Scaling Multi-Node Mixture-of-Experts Inference Using Expert Activation Patterns

arXiv cs.LG / 4/28/2026

📰 NewsDeveloper Stack & InfrastructureModels & Research

Key Points

  • The paper explains that scaling Mixture-of-Experts (MoE) LLM inference is bottlenecked by expert load imbalance and inefficient token routing, which becomes especially costly in multi-node settings due to heavy inter-node all-to-all communication.
  • By profiling leading open-source MoE models (Llama 4 Maverick, DeepSeek V3-671B, Qwen3-230B-A22B) using 100k+ real expert activation traces, the authors identify recurring properties such as shifting domain-specific expert usage and a strong link between prefill and decode expert activations.
  • Based on these activation-pattern findings, they propose workload-aware micro-batch grouping and an expert placement strategy designed to maximize token locality to the target expert.
  • Experiments across models and datasets show that these optimizations can cut all-to-all communication volume by up to 20%, lowering MoE decode latency while improving accelerator utilization.

Abstract

Most recent state-of-the-art (SOTA) large language models (LLMs) use Mixture-of-Experts (MoE) architectures to scale model capacity without proportional per-token compute, enabling higher-quality outputs at manageable serving costs.
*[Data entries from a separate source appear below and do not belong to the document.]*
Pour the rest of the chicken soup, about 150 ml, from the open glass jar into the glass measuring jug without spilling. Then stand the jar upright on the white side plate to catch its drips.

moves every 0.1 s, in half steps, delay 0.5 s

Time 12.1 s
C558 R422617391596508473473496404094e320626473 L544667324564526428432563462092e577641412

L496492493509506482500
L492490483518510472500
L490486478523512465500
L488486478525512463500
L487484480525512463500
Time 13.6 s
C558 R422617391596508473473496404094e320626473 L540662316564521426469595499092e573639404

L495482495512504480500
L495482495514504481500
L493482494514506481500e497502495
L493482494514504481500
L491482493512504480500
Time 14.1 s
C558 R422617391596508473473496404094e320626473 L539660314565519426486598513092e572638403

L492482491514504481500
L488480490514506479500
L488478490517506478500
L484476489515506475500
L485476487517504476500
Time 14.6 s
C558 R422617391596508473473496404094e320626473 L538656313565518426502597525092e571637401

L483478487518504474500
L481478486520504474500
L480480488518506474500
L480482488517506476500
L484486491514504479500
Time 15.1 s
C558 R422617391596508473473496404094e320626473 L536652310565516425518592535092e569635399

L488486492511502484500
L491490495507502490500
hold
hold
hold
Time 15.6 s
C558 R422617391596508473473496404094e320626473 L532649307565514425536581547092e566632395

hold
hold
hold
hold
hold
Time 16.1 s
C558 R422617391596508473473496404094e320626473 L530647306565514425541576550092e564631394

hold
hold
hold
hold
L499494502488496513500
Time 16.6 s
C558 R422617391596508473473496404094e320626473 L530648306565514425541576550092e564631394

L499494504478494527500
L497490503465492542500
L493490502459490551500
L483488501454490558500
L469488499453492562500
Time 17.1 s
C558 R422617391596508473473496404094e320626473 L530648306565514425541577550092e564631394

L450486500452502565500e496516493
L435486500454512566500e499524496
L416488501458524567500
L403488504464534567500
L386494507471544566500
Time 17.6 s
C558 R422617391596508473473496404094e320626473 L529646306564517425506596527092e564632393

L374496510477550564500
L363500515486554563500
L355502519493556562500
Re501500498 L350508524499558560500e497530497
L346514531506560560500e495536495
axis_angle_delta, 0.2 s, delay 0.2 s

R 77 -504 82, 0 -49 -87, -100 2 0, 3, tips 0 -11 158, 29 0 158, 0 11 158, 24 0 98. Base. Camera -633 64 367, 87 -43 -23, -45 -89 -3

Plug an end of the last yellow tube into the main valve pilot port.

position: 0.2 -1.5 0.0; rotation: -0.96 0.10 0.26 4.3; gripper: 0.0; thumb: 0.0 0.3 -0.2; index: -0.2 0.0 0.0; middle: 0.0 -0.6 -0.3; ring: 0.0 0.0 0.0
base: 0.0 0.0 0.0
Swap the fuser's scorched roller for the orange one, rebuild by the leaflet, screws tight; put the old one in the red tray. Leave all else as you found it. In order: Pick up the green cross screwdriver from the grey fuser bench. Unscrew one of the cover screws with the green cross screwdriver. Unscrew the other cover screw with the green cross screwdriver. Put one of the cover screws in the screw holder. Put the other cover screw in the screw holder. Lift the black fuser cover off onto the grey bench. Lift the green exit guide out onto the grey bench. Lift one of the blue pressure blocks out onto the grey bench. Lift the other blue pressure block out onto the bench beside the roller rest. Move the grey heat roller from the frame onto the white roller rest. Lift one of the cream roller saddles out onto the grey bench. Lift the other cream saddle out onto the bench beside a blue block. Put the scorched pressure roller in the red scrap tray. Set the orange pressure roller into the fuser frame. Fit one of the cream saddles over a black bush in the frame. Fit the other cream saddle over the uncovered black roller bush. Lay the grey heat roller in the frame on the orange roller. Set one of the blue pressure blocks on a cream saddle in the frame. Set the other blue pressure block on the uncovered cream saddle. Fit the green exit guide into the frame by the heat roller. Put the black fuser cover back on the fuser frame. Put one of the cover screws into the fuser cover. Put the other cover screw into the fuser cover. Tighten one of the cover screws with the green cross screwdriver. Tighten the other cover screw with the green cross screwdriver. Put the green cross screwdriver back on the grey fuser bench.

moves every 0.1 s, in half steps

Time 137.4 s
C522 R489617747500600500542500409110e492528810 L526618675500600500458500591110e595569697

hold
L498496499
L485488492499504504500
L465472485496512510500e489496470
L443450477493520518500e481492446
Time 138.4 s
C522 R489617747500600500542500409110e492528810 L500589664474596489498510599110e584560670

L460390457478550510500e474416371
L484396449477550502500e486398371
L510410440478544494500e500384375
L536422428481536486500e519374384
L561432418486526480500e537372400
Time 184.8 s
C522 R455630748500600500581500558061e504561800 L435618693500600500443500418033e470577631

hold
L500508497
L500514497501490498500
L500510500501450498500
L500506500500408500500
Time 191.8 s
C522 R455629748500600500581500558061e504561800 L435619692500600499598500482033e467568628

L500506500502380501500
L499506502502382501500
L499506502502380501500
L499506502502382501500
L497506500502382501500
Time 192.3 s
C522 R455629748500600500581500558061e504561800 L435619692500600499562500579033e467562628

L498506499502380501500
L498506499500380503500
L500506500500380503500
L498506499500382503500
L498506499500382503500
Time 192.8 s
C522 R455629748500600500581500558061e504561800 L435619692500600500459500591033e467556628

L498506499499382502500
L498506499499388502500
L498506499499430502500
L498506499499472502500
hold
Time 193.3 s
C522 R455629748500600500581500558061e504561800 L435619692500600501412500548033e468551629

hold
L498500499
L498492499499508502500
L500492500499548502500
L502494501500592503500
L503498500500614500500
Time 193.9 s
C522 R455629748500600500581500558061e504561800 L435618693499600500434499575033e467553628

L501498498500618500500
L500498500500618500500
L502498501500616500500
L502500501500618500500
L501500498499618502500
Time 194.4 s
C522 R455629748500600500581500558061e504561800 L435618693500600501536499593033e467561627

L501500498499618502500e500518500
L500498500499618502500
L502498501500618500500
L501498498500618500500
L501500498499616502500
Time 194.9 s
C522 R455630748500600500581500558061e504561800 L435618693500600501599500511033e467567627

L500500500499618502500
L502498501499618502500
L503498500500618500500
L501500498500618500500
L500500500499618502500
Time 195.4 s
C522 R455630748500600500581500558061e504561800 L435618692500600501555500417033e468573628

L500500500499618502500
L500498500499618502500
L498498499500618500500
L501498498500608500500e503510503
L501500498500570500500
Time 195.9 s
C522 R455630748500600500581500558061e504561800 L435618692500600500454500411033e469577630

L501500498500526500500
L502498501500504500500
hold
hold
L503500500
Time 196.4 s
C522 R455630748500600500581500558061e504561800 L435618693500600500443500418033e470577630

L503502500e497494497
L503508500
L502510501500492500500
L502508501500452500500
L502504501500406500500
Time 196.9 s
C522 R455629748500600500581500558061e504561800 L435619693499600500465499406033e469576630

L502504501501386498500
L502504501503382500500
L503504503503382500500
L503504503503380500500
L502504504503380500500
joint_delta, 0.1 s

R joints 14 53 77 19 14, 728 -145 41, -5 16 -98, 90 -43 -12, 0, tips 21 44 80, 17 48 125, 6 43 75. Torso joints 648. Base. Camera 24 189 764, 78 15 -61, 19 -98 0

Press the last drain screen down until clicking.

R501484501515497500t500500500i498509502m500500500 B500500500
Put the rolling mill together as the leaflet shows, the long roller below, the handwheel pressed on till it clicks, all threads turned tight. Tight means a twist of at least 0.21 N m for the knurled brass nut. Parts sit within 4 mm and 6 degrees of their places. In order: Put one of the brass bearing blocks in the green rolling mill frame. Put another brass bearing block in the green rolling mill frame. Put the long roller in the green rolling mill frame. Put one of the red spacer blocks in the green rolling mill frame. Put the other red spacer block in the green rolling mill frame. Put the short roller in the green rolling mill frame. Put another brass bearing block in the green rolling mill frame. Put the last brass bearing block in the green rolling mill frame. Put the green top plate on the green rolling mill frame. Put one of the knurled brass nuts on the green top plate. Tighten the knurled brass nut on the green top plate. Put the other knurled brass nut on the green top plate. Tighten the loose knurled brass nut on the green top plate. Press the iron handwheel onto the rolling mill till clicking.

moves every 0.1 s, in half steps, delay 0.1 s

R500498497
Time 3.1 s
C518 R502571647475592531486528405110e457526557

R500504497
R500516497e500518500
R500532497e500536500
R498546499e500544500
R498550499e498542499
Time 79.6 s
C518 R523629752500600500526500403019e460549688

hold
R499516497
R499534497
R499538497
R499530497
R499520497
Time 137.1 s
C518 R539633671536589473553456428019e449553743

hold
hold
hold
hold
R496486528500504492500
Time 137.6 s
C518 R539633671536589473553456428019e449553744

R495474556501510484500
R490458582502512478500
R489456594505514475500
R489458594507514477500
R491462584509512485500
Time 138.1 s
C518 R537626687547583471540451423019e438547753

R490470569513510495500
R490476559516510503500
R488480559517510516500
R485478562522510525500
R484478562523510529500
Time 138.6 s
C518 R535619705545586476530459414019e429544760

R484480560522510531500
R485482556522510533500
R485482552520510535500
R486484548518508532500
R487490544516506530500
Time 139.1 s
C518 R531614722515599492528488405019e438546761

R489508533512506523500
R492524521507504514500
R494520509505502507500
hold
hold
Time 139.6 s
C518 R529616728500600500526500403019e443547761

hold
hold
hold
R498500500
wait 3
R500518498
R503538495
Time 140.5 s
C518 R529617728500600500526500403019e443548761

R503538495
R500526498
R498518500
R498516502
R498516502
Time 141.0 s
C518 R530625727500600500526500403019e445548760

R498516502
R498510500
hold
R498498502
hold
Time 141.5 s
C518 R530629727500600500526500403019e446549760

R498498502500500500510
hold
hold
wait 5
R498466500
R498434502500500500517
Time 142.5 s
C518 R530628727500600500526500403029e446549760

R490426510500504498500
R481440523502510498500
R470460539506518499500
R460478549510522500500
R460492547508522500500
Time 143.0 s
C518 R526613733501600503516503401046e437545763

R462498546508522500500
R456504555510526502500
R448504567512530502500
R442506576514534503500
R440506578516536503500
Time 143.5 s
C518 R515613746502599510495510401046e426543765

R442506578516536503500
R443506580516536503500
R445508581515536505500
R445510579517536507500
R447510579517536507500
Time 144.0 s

However, MoE inference at scale is fundamentally bottlenecked by expert load imbalance and inefficient token routing, especially in multi-node deployments where tokens are not guaranteed to be routed to local experts, resulting in significant inter-node all-to-all communication overhead. To systematically characterize these challenges, we profile SOTA open-source MoE models, including Llama 4 Maverick, DeepSeek V3-671B, and Qwen3-230B-A22B, on various datasets and collected over 100k real expert activation traces. Upon studying the expert activation patterns, we uncover various persistent properties across all the frontier MoE models: variable expert load imbalance, domain-specific expert activation where expert popularity shifts across task families (code, math, chat, general), and a strong correlation between prefill and decode expert activations. Motivated by these findings, we propose workload-aware micro-batch grouping and an expert placement strategy to maximize token locality to the destination expert, thereby reducing inter-node communication. Across models and datasets, these optimizations help reduce all2all communication data up to 20, resulting in lower MoE decode latency and better accelerator utilization.